La situation économique en Serbie est difficile, mais le pays n'est pas menacé d'effondrement financier, comme dans le cas de la Grèce et d'autres pays touchés par la crise de la dette, estiment d'un commun accord les analystes économiques. Il est donc très important que le nouveau gouvernement présente sans délai un ensemble de mesures qui permettraient de résoudre les problèmes les plus pressants. Alors que des opinions différentes à ce sujet peuvent être entendues dans les milieux professionnels, la majorité convient que la priorité revient au financement du déficit budgétaire. Plus de détails dans le régulière Chronique économique internationale, signée Biljana Blanusa.
Les plus gros problèmes auxquels la Serbie se voit confrontée sont le déficit budgétaire et la dette publique croissante, le manque de liquidité de l'économie et le taux de chômage élevé. Selon le gouvernement serbe, le déficit budgétaire sera d'ici la fin de l'année plus élevé que prévu d'environ 350 millions d'euros. La raison en est l'afflux réduit des fonds dans le budget de l'Etat en raison de la croissance économique plus faible que prévu. Comme on peut souvent entendre dire dans le public que l'augmentation du déficit budgétaire est la conséquence de dépenses incontrôlées, le ministère des Finances a annoncé que dans les six premiers mois de cette année, du montant total de dépenses prévu a été réduit de la moitié. Compte tenu du fait que quand il s'agit de la croissance économique, les pronostics sont mauvais pour la période à venir aussi pas, on peut s'attendre à un écart grandissant entre les revenus et les dépenses dans le budget. Par conséquent, la chose la plus importante en ce moment est de trouver comment réduire le déficit de la caisse de l'Etat, et ce sera la première tâche du nouveau gouvernement. Le Conseil fiscal estime que des économies dans le budget sont possibles au moyen de la réduction des coûts dans de nombreux secteurs, mais que cela ne suffit pas, et que pour cette raison, des mesures extrêmes sont proposées, telles le gel des salaires du secteur public et des pensions. Cette solution, cependant, a été rejetée à l'avance, car elle est inacceptable pour certains des partis qui constitueront le nouveau Cabinet. L'alternative est un nouvel endettement, ce qui soulève à son tour la question de l'augmentation de la dette publique, qui a déjà dépassé la limite établie par la loi.

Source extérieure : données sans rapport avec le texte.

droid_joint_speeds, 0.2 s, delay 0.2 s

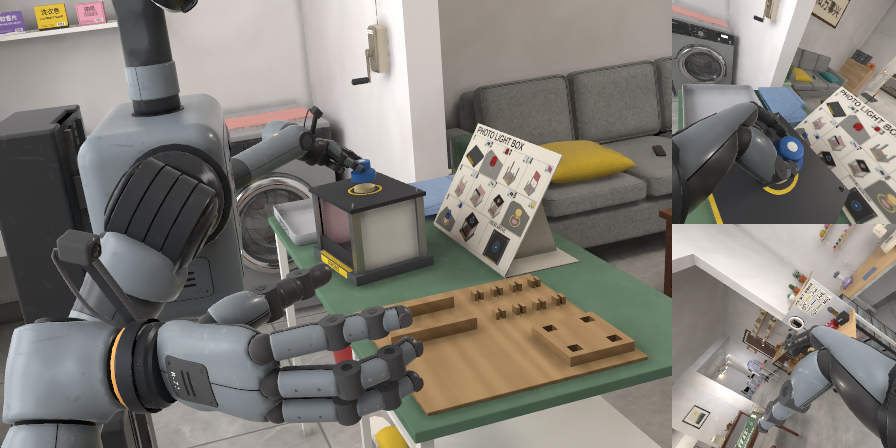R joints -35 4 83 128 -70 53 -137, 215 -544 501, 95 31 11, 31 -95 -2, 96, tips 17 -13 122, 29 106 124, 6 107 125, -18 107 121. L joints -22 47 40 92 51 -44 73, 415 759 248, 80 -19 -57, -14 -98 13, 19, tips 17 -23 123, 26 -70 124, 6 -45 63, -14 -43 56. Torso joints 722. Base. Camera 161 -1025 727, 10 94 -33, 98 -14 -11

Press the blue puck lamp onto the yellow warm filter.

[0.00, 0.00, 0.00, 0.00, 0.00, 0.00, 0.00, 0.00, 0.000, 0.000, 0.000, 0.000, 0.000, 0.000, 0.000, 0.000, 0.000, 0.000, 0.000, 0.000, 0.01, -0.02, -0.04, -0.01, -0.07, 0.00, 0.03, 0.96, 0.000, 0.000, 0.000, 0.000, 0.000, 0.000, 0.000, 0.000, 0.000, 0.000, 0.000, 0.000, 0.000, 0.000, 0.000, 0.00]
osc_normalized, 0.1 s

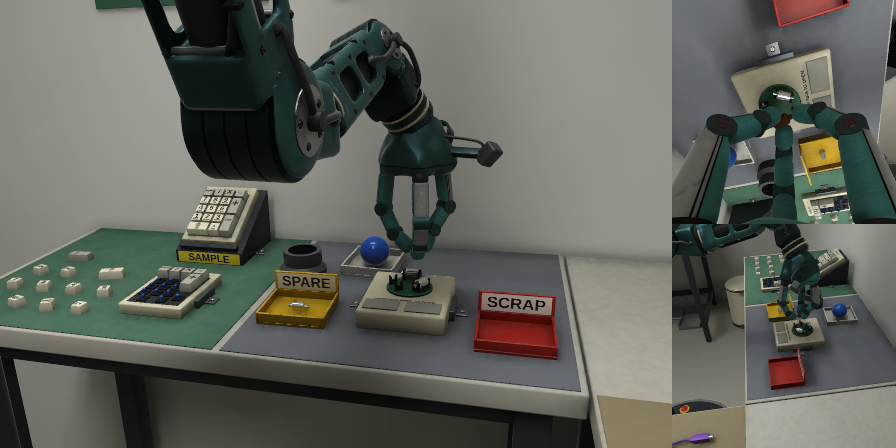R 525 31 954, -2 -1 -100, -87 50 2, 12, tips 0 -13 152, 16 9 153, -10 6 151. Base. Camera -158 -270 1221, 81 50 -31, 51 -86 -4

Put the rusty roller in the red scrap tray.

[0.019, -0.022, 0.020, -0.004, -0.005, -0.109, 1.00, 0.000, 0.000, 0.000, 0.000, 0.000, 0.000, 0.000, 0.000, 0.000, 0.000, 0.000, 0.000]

Selon le membre du Conseil fiscal Vladimir Vuckovic, la prudence est nécessaire dans l'élaboration de nouveaux programmes économiques. Il a averti du danger que pourraient porter les idées qui peuvent être entendues des représentants de certains partis politiques sur la résolution des problèmes les plus difficiles. Peut-être les motifs sont bons, mais pas toutes les solutions ne mènent à la réalisation de l'objectif principal – l'augmentation de la croissance économique et de l'embauche. Selon M. Vuckovic, cela est particulièrement vrai en ce qui concerne l'intervention étatique dans la sphère monétaire, l'idée d'utiliser les réserves pour les investissements, ainsi que des emprunts supplémentaires, une référence à la quantité pouvant aller jusqu'à 10 milliards d'euros. Bien qu'à première vue, cela semble être une solution acceptable, les conséquences en peuvent être désastreuses et se manifester sous la forme d'une inflation élevée, d'une forte dépréciation du dinar et de l'explosion de la dette extérieure totale, ce qui ne ferait que compliquer la situation économique déjà difficile.

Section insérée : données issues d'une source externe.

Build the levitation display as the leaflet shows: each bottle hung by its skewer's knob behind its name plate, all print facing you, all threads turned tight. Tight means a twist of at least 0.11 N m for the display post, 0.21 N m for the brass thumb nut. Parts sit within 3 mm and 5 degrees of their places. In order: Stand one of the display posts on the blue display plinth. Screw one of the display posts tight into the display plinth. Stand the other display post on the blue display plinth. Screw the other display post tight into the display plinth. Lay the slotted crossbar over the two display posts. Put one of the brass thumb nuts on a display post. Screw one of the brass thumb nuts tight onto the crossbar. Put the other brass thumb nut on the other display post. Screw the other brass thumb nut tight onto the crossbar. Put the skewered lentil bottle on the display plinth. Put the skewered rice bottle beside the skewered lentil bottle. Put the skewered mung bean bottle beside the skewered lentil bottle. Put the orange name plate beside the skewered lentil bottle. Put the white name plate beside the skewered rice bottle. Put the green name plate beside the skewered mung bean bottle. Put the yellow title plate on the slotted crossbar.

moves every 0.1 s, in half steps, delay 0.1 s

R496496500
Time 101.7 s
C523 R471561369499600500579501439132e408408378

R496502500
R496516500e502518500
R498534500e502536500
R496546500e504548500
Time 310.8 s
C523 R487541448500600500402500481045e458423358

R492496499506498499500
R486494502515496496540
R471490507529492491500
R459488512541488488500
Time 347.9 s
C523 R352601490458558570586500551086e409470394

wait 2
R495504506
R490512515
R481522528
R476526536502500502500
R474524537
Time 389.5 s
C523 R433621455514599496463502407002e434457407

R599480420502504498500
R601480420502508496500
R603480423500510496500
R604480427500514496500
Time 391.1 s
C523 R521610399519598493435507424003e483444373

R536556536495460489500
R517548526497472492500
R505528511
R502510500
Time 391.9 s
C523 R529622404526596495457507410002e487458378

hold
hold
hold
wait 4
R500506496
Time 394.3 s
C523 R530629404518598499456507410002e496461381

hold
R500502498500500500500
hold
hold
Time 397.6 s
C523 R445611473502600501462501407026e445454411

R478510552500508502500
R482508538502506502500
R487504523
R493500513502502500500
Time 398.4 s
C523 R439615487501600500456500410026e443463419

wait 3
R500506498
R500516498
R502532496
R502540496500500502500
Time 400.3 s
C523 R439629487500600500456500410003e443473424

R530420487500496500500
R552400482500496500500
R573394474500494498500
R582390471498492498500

La Banque nationale de Serbie avertit elle aussi qu'il faut être prudent au sujet de la nouvelle dette, le niveau de la dette publique ayant déjà dépassé la limite autorisée par la loi, ce qui nécessite un puissant ajustement dans lz cadre de la politique fiscale. Bien que la cote de crédit de la Serbie ait dans la période précédente, cela pourrait changer, le meilleur exemple à cela étant les pays de l'UE qui ont sombré dans la crise de la dette. Par conséquent, les analystes économiques avertissent qu'une nouvelle augmentation de la dette publique pourrait être très coûteuse et qu'il faut garder cela à l'esprit en adoptant la politique économique pour la période à venir.